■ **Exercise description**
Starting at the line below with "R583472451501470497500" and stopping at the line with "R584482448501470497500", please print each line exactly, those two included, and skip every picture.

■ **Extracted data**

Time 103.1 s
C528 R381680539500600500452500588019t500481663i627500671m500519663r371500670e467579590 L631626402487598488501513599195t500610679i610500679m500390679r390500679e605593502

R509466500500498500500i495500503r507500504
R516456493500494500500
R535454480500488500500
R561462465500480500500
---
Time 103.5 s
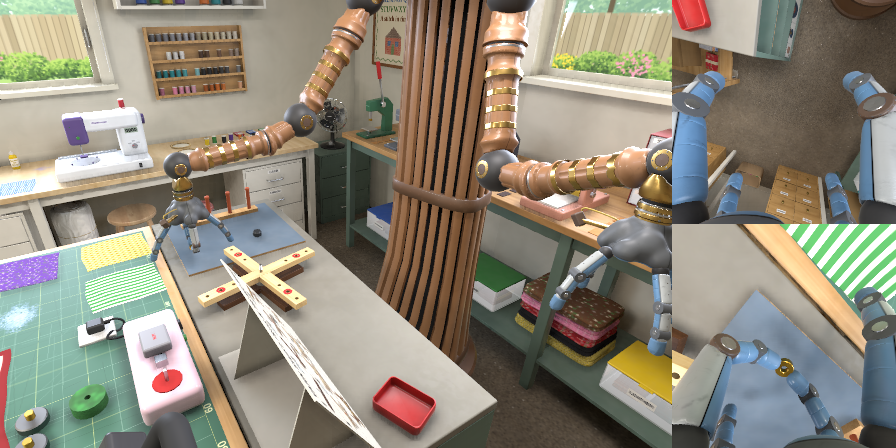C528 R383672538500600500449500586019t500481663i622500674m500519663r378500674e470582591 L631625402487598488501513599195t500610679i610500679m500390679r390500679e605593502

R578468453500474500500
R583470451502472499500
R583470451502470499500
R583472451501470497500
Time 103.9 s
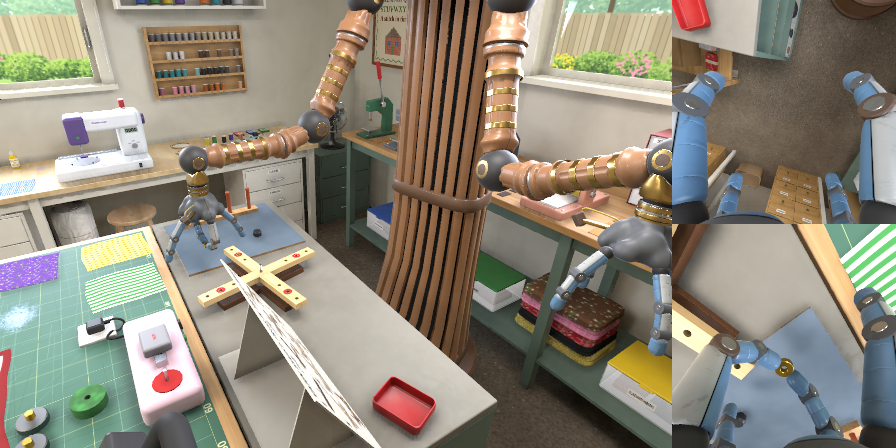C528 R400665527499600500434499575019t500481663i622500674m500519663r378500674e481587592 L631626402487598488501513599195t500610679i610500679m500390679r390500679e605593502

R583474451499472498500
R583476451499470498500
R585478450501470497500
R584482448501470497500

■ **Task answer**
R583472451501470497500
Time 103.9 s
C528 R400665527499600500434499575019t500481663i622500674m500519663r378500674e481587592 L631626402487598488501513599195t500610679i610500679m500390679r390500679e605593502

R583474451499472498500
R583476451499470498500
R585478450501470497500
R584482448501470497500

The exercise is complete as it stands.